In 2008, Schwartz became the founder of the Homeboy Press and editor-in-chief of the Homeboy Review literary magazine, which included the former gang members' writing along with that of professionals. The magazine published two annual issues.

== Books ==

=== Jumping the Green ===
In 1997, Schwartz won the $2,500 James Jones Literary Society First Novel Fellowship for her unpublished novel, Jumping the Green, beating out over 500 other applicants. As a result of winning, Schwartz signed a contract with the Elaine Markson Literary Agency in New York. Jumping the Green was published October 1, 1999, by Simon & Schuster, ISBN 0-684-85589-5. It tells the story of a young San Francisco sculptor examining her sister's unsolved murder while being in a sadomasochistic relationship. It was widely reviewed in the United States and the United Kingdom.

=== Angels Crest ===
Angels Crest (Doubleday, ISBN 978-0-385-51185-8) is a 2004 novel about a toddler wandering off in the snowy California mountains, and the aftermath in a small town where nearly everyone has a personal connection to the tragedy. The story is told from seven different points of view. It received mixed reviews, calling it pounding, but also maudlin.

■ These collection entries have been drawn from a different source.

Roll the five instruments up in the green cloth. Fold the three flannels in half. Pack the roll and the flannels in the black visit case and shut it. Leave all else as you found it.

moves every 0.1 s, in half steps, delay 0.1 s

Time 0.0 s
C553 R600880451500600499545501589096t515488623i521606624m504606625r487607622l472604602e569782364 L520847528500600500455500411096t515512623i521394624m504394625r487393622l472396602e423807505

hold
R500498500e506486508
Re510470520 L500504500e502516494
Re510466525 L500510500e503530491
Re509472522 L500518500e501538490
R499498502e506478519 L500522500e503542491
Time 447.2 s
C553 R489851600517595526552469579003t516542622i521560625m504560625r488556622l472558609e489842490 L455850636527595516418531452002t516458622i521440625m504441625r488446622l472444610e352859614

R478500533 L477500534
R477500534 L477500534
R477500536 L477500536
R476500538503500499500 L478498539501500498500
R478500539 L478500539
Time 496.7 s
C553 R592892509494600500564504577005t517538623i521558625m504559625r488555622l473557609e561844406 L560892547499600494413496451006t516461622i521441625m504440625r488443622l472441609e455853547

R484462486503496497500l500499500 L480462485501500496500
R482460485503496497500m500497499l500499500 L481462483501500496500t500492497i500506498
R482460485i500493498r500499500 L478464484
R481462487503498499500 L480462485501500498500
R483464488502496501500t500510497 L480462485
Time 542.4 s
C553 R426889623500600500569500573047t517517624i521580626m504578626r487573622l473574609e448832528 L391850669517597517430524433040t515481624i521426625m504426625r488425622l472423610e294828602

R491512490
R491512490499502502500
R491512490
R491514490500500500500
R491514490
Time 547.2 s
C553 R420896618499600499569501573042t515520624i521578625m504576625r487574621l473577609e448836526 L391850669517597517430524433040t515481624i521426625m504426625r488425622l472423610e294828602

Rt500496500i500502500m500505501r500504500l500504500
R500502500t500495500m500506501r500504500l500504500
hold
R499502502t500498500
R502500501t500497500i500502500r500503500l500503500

The book was made into a 2011 Canadian-American film of the same title, directed by Gaby Dellal and starring Thomas Dekker, Lynn Collins, and Mira Sorvino. It premiered at the Tribeca Film Festival in April, and was widely released by Magnolia Pictures in December.

=== The Lost Chapters ===
In 2018, Schwartz published her memoir The Lost Chapters: Reclaiming My Life, One Book at a Time (Blue Rider Press, ISBN 978-0525534631) about her 2014 sentence in the Century Regional Detention Facility in Lynwood, California. It juxtaposes her experiences in jail with the 22

books she had sent to her there, each of which seemed to arrive at the most appropriate time. Schwartz especially credits Ruth Ozeki's A Tale for the Time Being for changing her life. The memoir also sympathetically describes the women that she was imprisoned with, and criticizes the cruel and dehumanizing system that incarcerates them without treating them. The book received favorable reviews.